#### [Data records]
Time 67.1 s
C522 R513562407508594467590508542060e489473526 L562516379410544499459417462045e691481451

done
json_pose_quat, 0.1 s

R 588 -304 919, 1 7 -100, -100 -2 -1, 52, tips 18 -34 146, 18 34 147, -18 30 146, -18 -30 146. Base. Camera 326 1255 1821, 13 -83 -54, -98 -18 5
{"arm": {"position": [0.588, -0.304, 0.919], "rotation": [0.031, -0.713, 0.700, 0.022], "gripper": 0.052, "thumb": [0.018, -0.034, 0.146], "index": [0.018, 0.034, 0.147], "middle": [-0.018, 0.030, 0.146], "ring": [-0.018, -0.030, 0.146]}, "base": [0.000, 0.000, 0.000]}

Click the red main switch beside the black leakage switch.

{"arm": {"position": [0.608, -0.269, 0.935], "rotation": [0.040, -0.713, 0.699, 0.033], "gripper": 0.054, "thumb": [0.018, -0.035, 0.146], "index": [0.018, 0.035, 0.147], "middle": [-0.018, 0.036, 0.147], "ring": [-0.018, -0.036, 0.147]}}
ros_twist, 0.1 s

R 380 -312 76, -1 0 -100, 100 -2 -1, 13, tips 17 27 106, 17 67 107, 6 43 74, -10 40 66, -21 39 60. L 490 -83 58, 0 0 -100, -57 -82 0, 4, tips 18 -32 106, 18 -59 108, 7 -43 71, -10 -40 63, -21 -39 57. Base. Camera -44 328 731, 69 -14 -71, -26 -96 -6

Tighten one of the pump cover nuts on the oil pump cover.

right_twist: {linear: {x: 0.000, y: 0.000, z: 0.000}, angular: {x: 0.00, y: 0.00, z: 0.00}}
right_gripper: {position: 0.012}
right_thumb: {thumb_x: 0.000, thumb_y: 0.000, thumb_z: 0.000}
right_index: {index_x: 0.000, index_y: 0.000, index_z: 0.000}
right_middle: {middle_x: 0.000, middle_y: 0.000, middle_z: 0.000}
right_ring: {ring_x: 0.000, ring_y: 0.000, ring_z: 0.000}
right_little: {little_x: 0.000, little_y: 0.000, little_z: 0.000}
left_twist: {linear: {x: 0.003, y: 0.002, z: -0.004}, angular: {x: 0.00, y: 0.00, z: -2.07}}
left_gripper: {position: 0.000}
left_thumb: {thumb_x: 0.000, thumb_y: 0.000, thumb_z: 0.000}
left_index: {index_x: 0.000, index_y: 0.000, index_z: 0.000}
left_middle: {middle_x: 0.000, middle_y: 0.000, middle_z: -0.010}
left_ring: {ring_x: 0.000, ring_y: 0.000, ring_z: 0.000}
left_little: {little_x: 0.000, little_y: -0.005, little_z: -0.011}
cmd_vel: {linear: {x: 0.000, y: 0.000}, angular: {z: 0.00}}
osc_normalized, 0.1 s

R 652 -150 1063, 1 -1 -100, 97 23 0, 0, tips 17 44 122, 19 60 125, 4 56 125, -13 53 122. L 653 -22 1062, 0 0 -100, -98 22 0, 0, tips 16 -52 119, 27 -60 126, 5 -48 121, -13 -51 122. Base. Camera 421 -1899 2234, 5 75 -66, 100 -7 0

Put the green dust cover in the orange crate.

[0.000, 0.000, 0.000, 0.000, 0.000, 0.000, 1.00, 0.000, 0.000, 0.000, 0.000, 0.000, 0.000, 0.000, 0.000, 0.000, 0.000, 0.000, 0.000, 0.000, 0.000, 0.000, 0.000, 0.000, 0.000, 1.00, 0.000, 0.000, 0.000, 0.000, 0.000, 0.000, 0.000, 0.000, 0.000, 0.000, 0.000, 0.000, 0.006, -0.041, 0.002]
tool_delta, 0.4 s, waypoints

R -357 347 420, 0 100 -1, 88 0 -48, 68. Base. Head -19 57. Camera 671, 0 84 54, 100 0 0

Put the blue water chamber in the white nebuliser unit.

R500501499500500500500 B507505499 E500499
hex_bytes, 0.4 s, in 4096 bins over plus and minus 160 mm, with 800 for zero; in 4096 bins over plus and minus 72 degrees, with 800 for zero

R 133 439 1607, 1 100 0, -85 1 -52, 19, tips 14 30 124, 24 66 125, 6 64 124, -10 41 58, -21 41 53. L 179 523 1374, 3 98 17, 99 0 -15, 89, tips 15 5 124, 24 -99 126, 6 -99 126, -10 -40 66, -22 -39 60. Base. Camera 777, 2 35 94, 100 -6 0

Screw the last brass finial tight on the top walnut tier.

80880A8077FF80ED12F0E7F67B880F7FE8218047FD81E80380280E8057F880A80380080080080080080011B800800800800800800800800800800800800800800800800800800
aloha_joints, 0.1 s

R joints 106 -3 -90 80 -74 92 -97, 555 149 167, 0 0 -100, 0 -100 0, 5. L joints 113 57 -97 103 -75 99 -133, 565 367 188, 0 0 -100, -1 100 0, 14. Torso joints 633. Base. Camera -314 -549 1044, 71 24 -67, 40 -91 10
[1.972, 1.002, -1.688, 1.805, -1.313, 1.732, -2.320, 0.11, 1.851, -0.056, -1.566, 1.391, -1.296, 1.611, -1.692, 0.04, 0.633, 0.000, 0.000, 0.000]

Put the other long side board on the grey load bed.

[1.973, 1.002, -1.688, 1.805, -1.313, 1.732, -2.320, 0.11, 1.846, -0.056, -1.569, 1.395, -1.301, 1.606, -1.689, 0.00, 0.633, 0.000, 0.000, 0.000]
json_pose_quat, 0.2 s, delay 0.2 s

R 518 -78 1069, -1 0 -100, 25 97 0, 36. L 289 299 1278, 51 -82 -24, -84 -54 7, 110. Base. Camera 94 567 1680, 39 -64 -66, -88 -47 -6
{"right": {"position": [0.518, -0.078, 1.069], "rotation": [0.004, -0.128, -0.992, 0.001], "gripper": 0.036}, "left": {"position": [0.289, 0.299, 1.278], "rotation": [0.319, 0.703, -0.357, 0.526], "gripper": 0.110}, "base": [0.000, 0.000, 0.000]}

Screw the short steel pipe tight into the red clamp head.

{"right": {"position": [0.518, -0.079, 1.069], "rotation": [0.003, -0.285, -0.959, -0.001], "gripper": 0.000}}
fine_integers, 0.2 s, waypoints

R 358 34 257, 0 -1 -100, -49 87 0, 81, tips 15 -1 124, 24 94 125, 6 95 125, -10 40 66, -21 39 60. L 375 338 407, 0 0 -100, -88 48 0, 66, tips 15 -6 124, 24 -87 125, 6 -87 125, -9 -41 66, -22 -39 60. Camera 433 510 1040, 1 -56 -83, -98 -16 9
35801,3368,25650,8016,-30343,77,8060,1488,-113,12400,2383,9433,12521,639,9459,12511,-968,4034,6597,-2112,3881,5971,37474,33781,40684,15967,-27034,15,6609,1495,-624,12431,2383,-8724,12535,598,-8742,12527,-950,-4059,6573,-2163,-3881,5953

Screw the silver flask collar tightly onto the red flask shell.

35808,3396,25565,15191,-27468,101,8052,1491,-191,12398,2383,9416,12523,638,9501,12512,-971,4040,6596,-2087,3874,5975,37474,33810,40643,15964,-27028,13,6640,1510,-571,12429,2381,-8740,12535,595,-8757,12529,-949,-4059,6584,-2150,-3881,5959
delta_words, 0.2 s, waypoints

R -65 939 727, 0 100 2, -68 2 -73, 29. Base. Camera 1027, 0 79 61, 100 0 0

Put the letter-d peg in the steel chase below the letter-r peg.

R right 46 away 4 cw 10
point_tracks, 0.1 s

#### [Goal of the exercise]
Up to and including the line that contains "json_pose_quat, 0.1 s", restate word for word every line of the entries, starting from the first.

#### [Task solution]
Time 67.1 s
C522 R513562407508594467590508542060e489473526 L562516379410544499459417462045e691481451

done
json_pose_quat, 0.1 s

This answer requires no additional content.